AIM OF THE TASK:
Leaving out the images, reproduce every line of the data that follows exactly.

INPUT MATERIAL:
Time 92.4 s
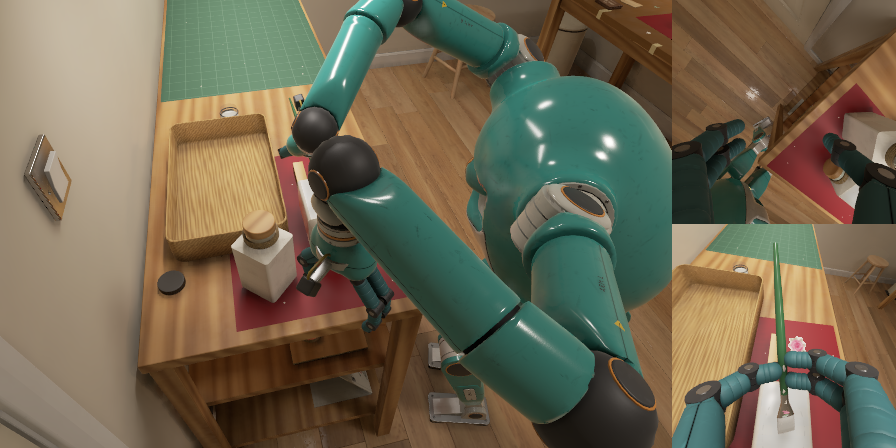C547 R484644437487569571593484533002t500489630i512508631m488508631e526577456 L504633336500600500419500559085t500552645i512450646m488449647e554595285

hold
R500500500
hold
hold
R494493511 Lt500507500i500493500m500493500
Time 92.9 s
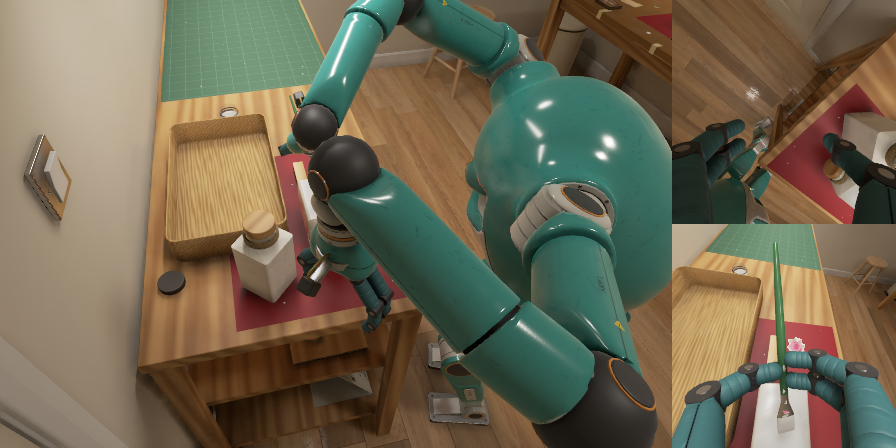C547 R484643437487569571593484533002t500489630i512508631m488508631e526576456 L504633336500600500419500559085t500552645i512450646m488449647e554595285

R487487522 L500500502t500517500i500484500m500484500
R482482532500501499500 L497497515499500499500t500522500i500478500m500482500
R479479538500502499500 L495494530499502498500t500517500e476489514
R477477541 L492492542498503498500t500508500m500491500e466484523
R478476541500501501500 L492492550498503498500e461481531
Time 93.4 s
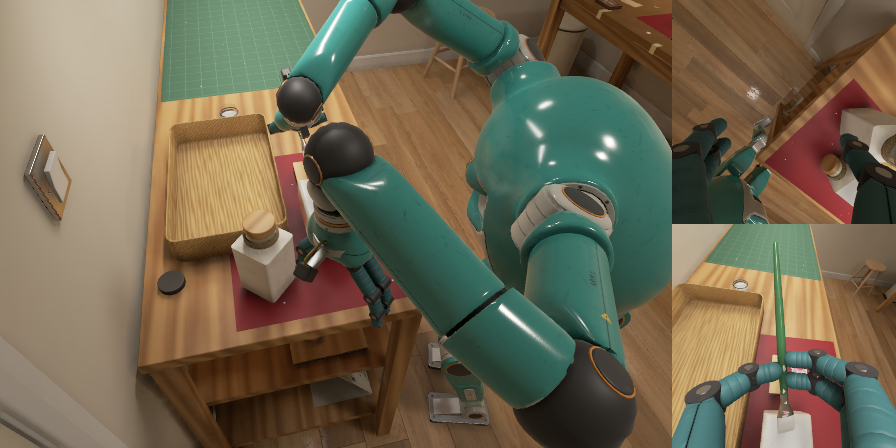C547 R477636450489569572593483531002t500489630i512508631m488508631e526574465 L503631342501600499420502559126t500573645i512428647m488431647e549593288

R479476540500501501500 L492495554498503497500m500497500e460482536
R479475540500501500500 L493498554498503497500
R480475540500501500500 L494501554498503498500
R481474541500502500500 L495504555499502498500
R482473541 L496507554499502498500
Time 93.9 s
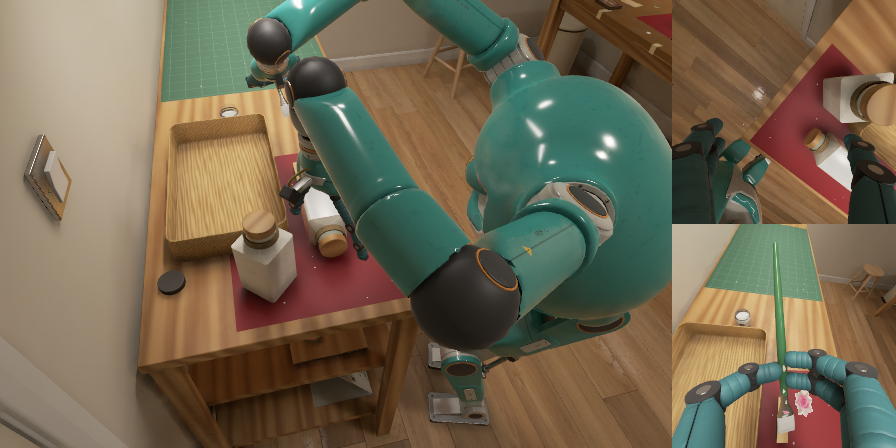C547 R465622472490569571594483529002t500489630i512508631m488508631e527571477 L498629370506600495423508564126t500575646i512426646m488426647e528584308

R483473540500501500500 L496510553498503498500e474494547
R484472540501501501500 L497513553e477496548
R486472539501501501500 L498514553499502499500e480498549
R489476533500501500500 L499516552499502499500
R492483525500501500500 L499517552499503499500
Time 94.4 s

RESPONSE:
Time 92.4 s
C547 R484644437487569571593484533002t500489630i512508631m488508631e526577456 L504633336500600500419500559085t500552645i512450646m488449647e554595285

hold
R500500500
hold
hold
R494493511 Lt500507500i500493500m500493500
Time 92.9 s
C547 R484643437487569571593484533002t500489630i512508631m488508631e526576456 L504633336500600500419500559085t500552645i512450646m488449647e554595285

R487487522 L500500502t500517500i500484500m500484500
R482482532500501499500 L497497515499500499500t500522500i500478500m500482500
R479479538500502499500 L495494530499502498500t500517500e476489514
R477477541 L492492542498503498500t500508500m500491500e466484523
R478476541500501501500 L492492550498503498500e461481531
Time 93.4 s
C547 R477636450489569572593483531002t500489630i512508631m488508631e526574465 L503631342501600499420502559126t500573645i512428647m488431647e549593288

R479476540500501501500 L492495554498503497500m500497500e460482536
R479475540500501500500 L493498554498503497500
R480475540500501500500 L494501554498503498500
R481474541500502500500 L495504555499502498500
R482473541 L496507554499502498500
Time 93.9 s
C547 R465622472490569571594483529002t500489630i512508631m488508631e527571477 L498629370506600495423508564126t500575646i512426646m488426647e528584308

R483473540500501500500 L496510553498503498500e474494547
R484472540501501501500 L497513553e477496548
R486472539501501501500 L498514553499502499500e480498549
R489476533500501500500 L499516552499502499500
R492483525500501500500 L499517552499503499500
Time 94.4 s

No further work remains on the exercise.